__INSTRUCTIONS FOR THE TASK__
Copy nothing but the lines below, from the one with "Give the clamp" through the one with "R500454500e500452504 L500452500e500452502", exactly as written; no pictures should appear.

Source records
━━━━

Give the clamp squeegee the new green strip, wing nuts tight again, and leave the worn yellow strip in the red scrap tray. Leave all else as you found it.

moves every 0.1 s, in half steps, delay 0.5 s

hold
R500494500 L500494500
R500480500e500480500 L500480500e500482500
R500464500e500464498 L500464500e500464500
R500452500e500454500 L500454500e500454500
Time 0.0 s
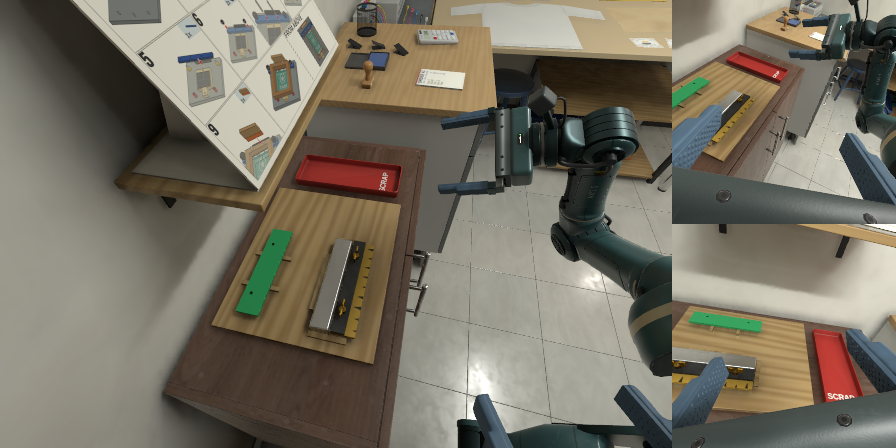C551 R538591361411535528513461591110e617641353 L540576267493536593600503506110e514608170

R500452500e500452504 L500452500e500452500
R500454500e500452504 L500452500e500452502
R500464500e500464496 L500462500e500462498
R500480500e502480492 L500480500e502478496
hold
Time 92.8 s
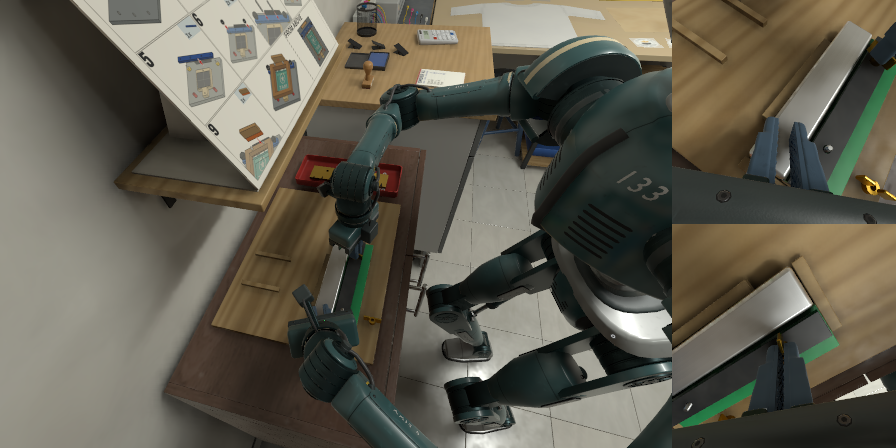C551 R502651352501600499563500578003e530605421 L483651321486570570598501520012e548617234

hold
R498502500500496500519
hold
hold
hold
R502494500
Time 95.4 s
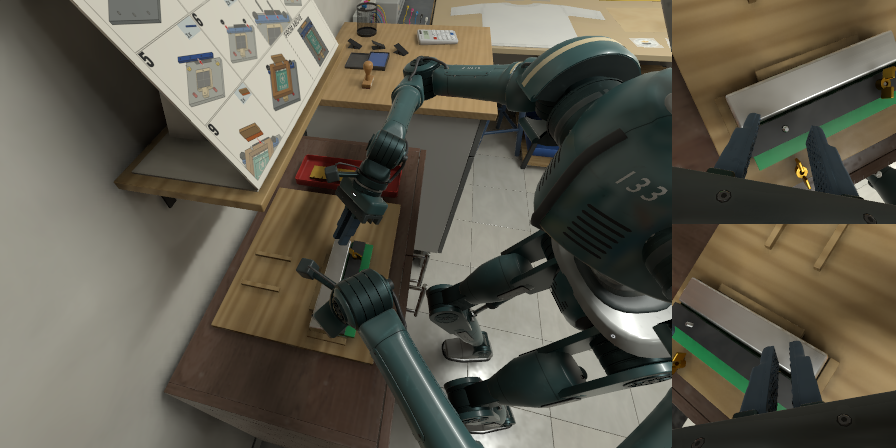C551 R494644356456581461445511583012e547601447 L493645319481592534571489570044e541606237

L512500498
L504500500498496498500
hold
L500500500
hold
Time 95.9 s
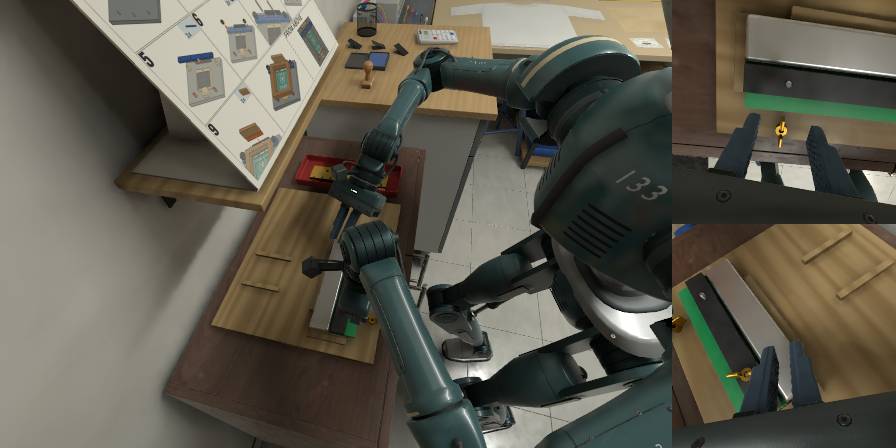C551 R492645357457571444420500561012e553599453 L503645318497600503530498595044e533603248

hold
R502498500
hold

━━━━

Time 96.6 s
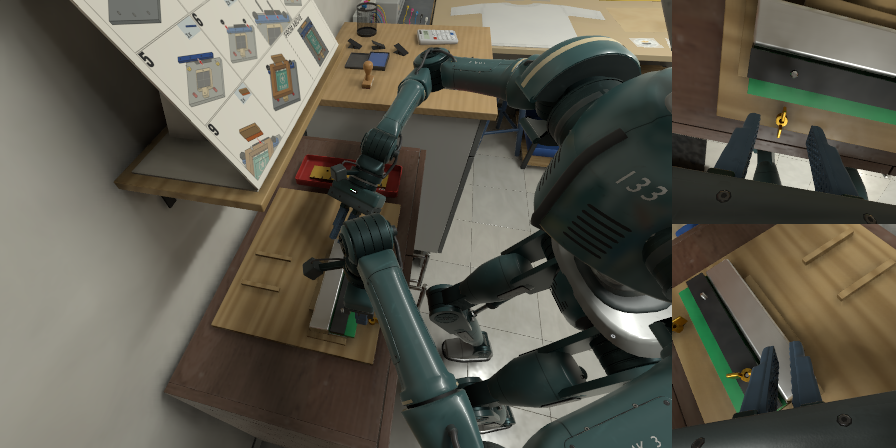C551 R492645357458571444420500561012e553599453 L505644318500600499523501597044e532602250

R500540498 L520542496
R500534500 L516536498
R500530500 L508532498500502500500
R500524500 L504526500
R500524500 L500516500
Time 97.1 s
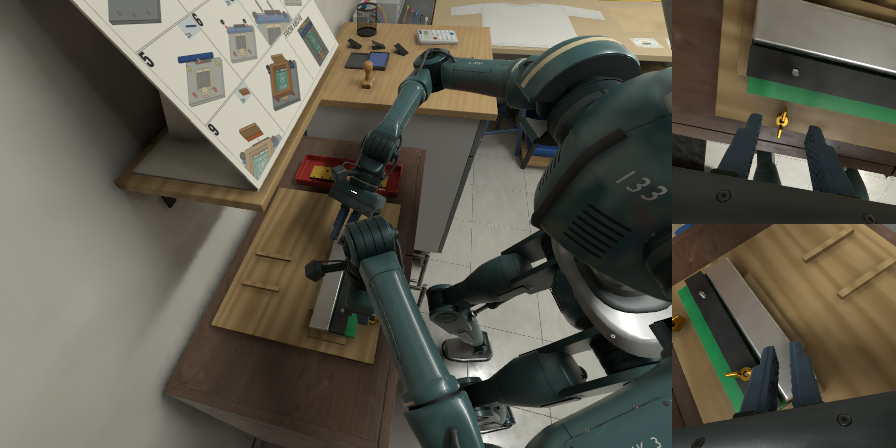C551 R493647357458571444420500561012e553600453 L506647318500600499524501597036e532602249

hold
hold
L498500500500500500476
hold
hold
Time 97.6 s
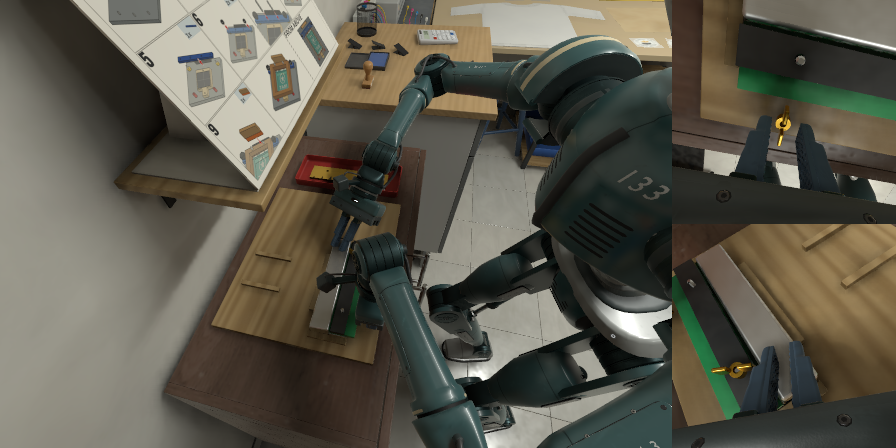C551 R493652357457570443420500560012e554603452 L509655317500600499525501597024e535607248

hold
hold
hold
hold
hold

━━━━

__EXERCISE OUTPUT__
Give the clamp squeegee the new green strip, wing nuts tight again, and leave the worn yellow strip in the red scrap tray. Leave all else as you found it.

moves every 0.1 s, in half steps, delay 0.5 s

hold
R500494500 L500494500
R500480500e500480500 L500480500e500482500
R500464500e500464498 L500464500e500464500
R500452500e500454500 L500454500e500454500
Time 0.0 s
C551 R538591361411535528513461591110e617641353 L540576267493536593600503506110e514608170

R500452500e500452504 L500452500e500452500
R500454500e500452504 L500452500e500452502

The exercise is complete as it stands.